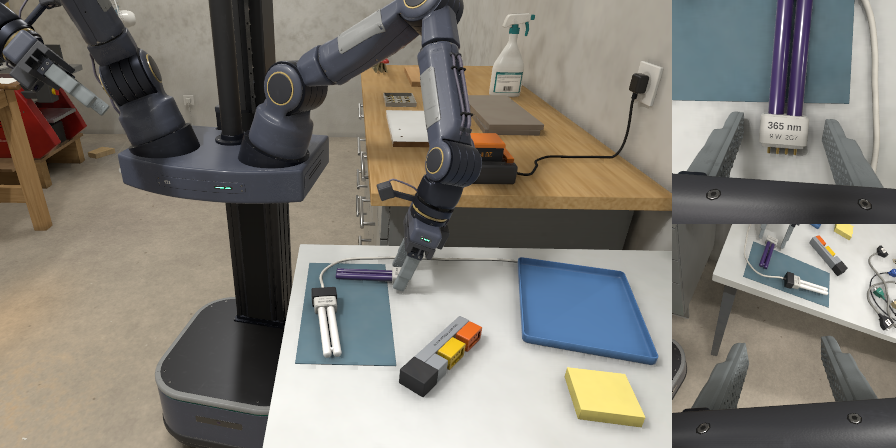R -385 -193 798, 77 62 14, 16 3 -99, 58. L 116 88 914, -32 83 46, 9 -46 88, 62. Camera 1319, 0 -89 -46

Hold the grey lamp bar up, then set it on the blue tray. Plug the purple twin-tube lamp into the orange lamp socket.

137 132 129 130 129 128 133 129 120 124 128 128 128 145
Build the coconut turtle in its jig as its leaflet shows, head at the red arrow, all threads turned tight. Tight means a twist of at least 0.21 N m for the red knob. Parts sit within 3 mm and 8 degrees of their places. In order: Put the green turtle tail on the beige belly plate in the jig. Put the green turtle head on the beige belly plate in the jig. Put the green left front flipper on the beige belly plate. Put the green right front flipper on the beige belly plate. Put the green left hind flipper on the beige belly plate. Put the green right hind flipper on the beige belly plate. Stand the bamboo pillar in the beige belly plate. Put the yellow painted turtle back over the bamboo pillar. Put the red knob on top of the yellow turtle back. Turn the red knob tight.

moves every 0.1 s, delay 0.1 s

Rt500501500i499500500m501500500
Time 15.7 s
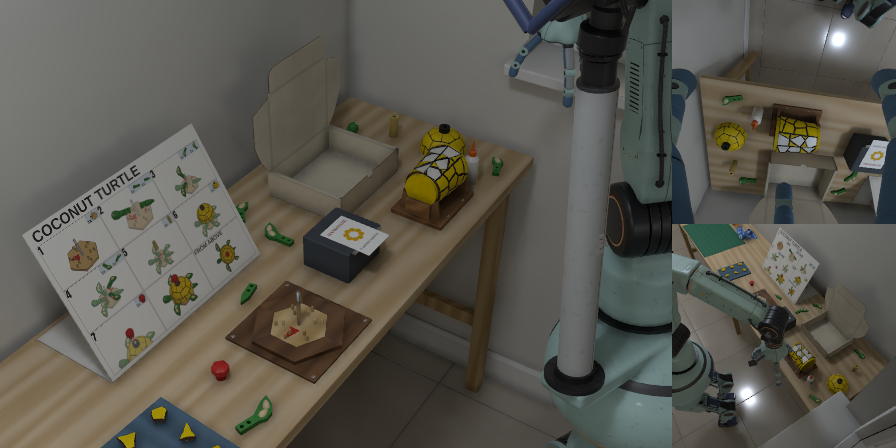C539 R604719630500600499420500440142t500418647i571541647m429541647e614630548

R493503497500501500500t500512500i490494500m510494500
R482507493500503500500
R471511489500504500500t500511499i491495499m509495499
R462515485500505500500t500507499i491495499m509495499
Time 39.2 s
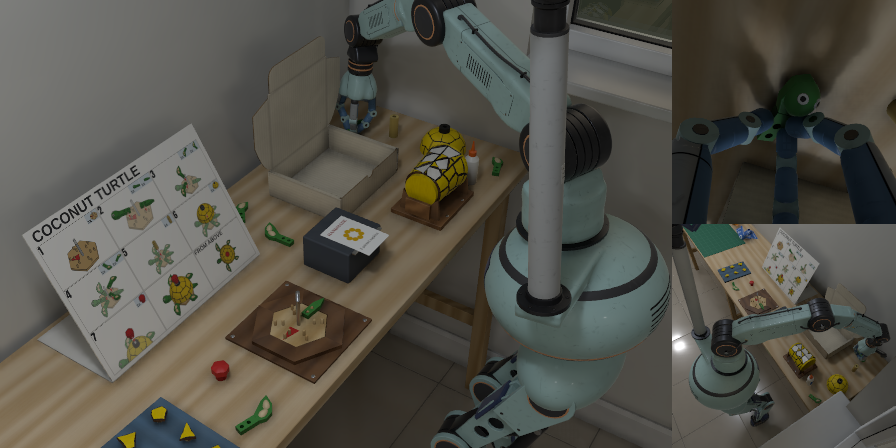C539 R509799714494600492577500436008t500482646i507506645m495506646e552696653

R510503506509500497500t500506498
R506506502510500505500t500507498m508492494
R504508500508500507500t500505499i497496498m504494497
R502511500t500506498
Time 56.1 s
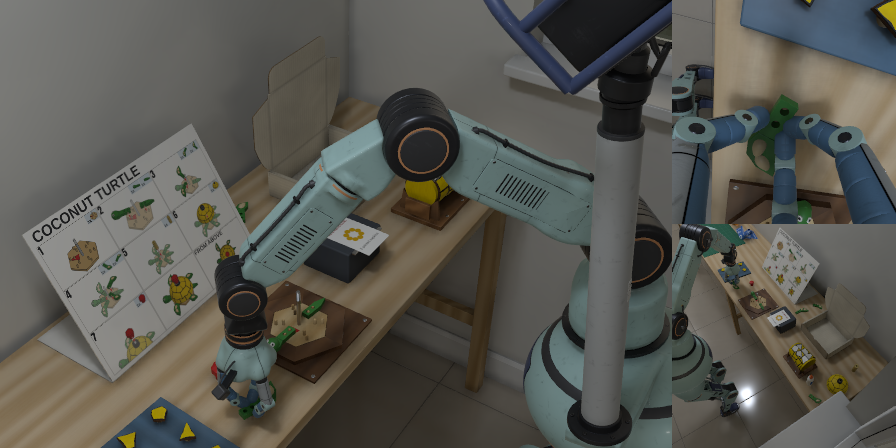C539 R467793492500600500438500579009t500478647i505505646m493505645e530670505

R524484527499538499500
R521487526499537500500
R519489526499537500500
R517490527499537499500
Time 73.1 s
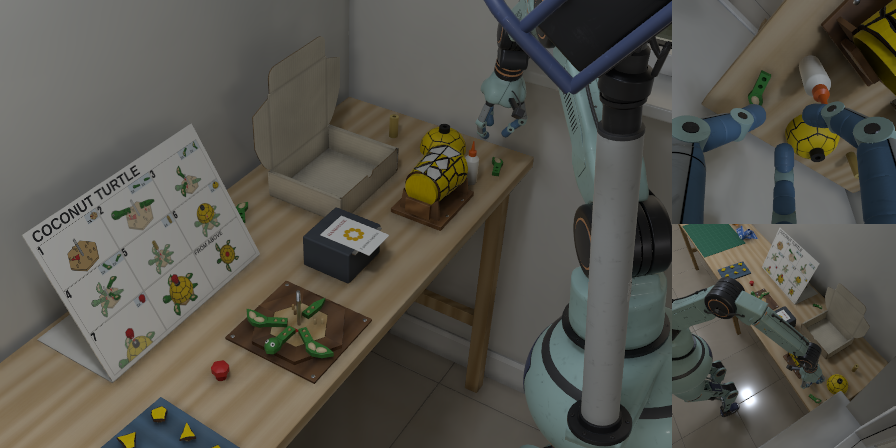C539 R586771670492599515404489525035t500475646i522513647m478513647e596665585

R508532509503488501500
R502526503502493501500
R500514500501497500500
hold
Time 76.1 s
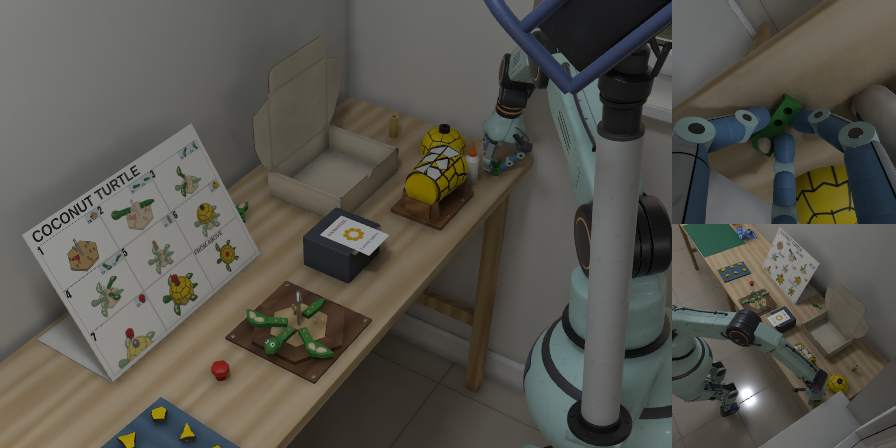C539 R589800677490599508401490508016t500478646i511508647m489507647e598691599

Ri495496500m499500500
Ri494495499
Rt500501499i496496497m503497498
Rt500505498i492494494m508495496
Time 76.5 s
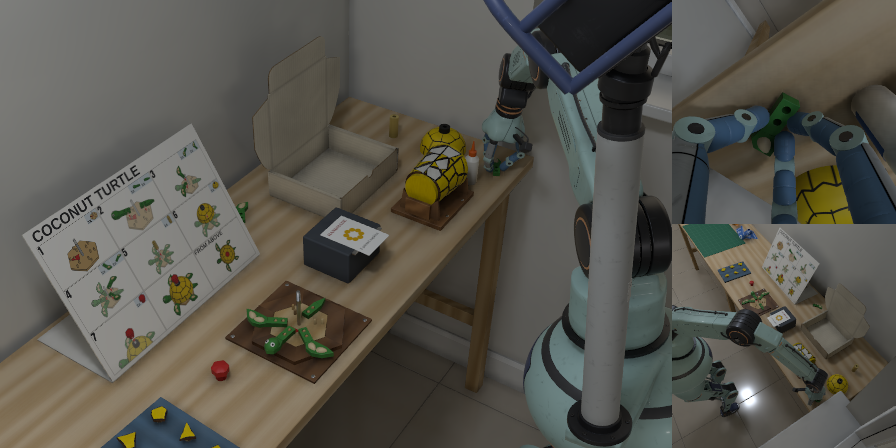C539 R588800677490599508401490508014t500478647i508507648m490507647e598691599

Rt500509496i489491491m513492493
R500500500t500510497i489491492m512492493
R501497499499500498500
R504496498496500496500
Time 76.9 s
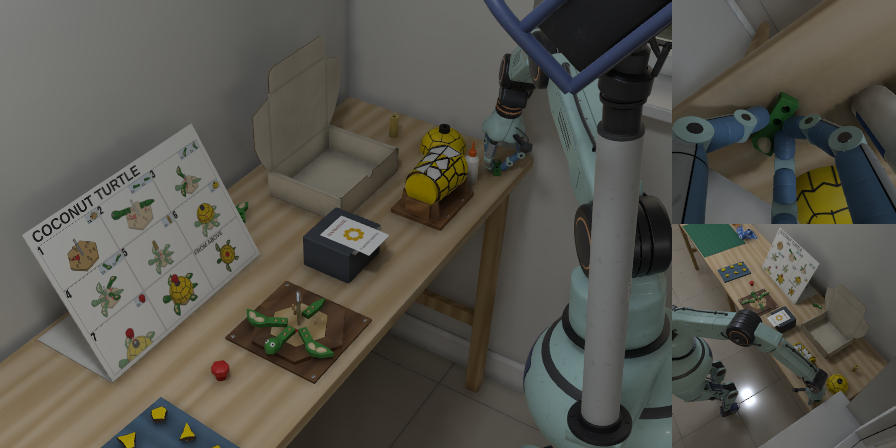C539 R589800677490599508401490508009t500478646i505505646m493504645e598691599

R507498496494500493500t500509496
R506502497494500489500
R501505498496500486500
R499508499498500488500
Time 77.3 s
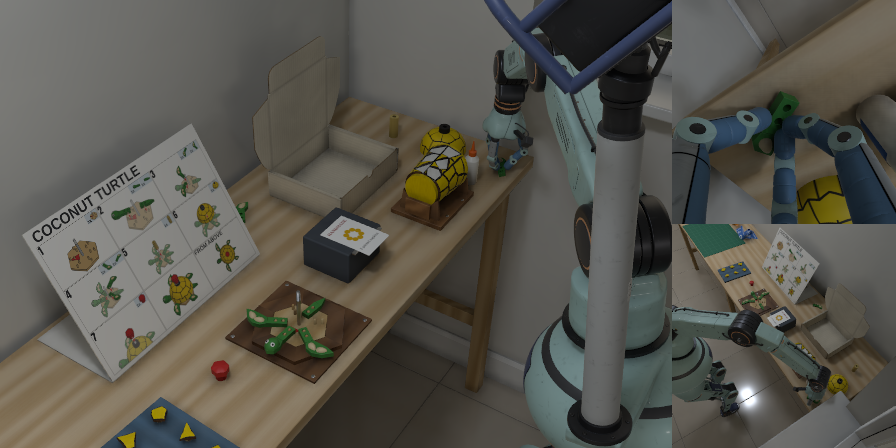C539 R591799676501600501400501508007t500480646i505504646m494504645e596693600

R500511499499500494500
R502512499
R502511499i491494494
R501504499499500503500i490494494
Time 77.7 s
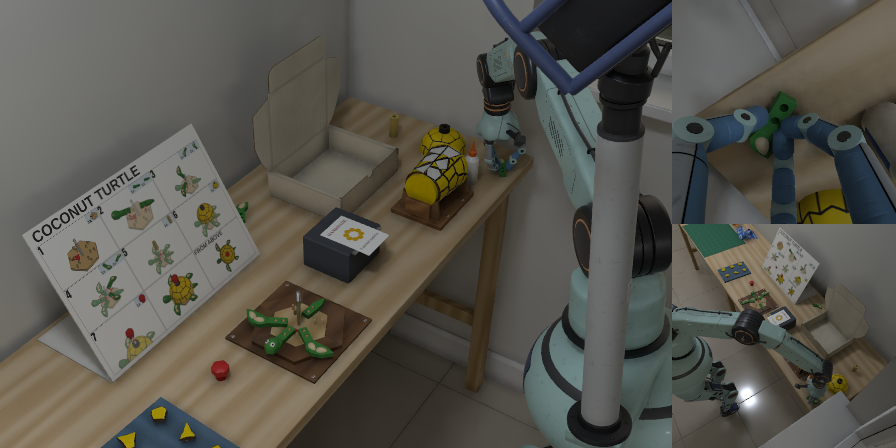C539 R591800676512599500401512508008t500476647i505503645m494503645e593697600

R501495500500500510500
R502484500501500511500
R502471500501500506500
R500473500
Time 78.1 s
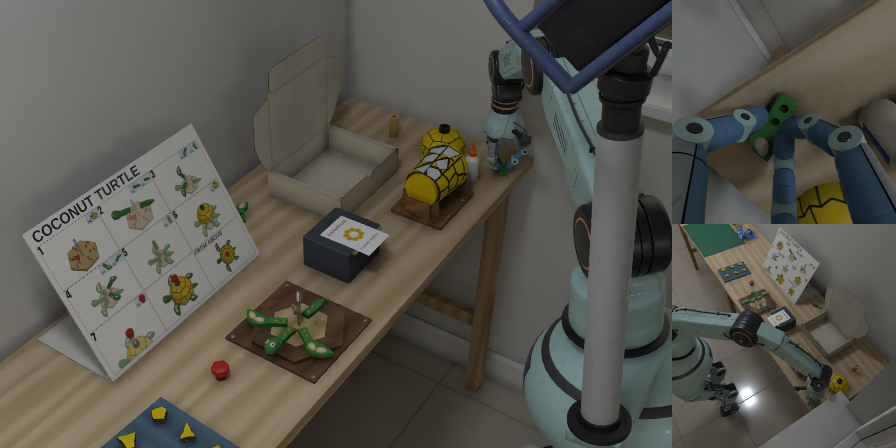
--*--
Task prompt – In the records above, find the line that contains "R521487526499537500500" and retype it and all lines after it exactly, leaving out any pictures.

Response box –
R521487526499537500500
R519489526499537500500
R517490527499537499500
Time 73.1 s
C539 R586771670492599515404489525035t500475646i522513647m478513647e596665585

R508532509503488501500
R502526503502493501500
R500514500501497500500
hold
Time 76.1 s
C539 R589800677490599508401490508016t500478646i511508647m489507647e598691599

Ri495496500m499500500
Ri494495499
Rt500501499i496496497m503497498
Rt500505498i492494494m508495496
Time 76.5 s
C539 R588800677490599508401490508014t500478647i508507648m490507647e598691599

Rt500509496i489491491m513492493
R500500500t500510497i489491492m512492493
R501497499499500498500
R504496498496500496500
Time 76.9 s
C539 R589800677490599508401490508009t500478646i505505646m493504645e598691599

R507498496494500493500t500509496
R506502497494500489500
R501505498496500486500
R499508499498500488500
Time 77.3 s
C539 R591799676501600501400501508007t500480646i505504646m494504645e596693600

R500511499499500494500
R502512499
R502511499i491494494
R501504499499500503500i490494494
Time 77.7 s
C539 R591800676512599500401512508008t500476647i505503645m494503645e593697600

R501495500500500510500
R502484500501500511500
R502471500501500506500
R500473500
Time 78.1 s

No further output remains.